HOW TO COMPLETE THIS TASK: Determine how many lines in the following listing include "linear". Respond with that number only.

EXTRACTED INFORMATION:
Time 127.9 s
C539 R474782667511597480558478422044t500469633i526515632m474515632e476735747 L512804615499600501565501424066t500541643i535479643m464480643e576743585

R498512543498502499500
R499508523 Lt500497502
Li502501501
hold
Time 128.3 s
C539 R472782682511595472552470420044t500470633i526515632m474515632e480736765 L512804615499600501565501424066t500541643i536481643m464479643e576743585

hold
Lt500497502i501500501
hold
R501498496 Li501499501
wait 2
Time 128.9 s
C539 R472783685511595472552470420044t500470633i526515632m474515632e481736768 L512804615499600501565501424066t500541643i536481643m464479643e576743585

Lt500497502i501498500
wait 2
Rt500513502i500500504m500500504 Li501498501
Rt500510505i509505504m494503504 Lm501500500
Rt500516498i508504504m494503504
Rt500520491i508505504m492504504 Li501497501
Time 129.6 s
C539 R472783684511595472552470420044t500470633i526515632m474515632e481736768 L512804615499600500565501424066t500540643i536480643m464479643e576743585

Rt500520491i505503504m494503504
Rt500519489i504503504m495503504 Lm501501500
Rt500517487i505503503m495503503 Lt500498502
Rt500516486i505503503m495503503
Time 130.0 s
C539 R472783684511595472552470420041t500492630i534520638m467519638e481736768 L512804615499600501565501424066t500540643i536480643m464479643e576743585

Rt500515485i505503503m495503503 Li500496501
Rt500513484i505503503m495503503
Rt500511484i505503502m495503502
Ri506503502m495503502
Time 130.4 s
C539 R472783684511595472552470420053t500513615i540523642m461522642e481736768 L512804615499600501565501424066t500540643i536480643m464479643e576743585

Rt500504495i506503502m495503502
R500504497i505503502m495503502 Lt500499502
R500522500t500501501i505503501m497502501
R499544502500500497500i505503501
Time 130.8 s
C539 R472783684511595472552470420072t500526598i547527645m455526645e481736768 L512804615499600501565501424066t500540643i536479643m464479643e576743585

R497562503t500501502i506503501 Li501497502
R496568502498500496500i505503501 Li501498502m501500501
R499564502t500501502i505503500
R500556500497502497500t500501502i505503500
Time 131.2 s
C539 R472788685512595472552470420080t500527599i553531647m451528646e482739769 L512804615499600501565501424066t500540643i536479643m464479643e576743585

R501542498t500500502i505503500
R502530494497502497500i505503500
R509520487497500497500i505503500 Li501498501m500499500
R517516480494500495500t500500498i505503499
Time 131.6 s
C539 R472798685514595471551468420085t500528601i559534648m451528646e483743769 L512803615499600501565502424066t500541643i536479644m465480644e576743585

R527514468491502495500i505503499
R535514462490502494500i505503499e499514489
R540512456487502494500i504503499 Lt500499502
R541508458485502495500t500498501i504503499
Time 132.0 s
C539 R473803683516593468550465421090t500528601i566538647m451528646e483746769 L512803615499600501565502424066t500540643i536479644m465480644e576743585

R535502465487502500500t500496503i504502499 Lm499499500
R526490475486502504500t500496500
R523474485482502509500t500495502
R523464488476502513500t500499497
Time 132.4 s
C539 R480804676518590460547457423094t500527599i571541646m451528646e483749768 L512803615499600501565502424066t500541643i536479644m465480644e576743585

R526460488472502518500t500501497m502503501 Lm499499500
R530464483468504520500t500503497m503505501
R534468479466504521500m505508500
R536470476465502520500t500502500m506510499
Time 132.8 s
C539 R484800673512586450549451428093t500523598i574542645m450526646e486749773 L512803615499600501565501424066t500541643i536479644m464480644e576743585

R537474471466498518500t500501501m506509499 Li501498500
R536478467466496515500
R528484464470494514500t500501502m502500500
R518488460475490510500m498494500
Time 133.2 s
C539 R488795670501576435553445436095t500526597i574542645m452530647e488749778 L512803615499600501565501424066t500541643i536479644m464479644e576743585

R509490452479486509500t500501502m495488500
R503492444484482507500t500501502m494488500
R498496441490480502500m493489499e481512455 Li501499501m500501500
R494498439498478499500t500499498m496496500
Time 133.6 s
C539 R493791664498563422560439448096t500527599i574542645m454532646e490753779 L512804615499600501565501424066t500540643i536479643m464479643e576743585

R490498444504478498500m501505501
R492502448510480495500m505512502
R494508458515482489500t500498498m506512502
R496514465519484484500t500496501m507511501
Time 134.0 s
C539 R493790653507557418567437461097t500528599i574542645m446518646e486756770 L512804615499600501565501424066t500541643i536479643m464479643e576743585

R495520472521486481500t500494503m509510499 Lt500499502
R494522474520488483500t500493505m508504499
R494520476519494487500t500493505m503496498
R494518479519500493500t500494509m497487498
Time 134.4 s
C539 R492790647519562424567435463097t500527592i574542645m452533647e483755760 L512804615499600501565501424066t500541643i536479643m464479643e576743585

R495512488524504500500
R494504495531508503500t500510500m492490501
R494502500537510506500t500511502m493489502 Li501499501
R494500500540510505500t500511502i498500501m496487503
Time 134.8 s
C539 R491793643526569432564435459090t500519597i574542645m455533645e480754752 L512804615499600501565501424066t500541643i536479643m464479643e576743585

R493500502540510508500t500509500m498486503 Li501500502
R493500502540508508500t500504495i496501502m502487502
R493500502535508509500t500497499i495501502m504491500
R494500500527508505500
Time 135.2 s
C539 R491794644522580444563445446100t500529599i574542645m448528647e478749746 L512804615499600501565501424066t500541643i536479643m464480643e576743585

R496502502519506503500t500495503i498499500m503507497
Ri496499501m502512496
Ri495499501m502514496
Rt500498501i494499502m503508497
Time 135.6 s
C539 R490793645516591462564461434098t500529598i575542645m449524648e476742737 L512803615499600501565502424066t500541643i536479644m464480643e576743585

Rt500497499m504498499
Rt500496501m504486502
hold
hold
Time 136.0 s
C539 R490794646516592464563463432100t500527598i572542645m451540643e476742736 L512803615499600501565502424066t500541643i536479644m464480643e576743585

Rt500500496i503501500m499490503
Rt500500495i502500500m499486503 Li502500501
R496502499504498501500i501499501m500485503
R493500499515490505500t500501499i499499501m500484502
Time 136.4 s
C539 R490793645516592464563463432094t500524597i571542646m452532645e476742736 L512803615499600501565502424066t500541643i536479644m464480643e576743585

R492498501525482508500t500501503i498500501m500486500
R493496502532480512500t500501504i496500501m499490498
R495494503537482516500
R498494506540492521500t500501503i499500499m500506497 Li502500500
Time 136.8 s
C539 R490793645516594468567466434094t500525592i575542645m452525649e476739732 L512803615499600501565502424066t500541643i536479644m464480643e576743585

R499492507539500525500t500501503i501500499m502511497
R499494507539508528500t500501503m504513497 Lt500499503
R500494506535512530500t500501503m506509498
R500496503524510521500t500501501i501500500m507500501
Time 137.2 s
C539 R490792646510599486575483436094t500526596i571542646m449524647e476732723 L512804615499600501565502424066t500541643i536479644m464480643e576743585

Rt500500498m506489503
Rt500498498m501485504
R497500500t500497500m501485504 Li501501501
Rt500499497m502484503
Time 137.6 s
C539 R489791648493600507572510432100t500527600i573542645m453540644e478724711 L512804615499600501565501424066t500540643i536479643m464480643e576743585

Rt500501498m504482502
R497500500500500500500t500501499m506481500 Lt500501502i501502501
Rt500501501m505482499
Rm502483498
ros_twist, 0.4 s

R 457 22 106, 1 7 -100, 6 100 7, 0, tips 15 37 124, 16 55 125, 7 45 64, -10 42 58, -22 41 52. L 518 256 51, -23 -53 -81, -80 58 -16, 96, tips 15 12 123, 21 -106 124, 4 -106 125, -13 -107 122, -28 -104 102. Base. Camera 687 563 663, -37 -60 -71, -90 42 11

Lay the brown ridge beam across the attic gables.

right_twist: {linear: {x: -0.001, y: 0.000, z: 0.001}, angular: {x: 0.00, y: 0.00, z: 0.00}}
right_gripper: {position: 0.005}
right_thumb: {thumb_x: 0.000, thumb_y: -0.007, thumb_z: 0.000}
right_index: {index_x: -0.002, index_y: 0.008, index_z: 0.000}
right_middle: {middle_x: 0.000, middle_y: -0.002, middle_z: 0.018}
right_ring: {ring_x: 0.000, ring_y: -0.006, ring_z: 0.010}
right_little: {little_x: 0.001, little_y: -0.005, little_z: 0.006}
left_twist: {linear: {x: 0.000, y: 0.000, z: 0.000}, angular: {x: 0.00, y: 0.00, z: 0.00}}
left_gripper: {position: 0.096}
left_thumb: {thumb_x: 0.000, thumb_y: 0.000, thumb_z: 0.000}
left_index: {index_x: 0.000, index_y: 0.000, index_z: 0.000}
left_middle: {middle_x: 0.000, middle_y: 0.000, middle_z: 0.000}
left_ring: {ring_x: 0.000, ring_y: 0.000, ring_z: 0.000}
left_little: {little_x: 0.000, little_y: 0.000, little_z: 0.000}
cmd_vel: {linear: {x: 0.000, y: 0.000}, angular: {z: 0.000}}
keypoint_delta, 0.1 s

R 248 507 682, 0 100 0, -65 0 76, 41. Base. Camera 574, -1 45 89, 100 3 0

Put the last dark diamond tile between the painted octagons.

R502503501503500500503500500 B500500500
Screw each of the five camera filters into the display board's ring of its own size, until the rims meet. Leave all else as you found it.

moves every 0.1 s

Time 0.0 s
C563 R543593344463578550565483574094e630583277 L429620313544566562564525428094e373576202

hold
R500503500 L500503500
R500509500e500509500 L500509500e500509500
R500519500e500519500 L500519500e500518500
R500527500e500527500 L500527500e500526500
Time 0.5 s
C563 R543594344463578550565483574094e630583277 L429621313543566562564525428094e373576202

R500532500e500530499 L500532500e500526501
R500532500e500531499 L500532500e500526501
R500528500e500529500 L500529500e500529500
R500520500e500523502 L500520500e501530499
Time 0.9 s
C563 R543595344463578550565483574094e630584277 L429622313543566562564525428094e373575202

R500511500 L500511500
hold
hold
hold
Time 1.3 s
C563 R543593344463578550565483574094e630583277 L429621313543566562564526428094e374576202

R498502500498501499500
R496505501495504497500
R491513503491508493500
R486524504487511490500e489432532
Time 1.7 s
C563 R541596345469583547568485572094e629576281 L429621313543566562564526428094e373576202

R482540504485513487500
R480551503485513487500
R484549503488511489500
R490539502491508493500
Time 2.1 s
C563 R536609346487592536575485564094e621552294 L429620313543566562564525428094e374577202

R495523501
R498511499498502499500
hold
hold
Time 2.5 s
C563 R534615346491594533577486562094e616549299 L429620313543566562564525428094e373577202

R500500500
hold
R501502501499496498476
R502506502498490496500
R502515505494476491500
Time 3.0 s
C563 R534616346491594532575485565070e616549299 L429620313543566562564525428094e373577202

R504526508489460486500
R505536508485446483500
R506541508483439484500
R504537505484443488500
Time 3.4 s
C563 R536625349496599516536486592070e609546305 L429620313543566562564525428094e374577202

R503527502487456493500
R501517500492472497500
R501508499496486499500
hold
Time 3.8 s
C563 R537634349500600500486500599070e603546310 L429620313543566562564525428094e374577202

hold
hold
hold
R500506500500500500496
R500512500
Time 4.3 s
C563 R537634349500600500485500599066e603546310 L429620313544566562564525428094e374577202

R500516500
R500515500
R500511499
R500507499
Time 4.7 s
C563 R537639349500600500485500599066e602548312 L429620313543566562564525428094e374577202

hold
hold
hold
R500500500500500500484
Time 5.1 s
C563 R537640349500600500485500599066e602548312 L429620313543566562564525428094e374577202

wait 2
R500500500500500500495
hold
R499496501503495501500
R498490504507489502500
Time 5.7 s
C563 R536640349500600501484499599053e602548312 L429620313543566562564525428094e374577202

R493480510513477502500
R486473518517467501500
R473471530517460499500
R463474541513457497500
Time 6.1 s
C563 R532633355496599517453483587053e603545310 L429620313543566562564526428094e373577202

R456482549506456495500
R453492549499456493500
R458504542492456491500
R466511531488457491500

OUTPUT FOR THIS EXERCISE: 3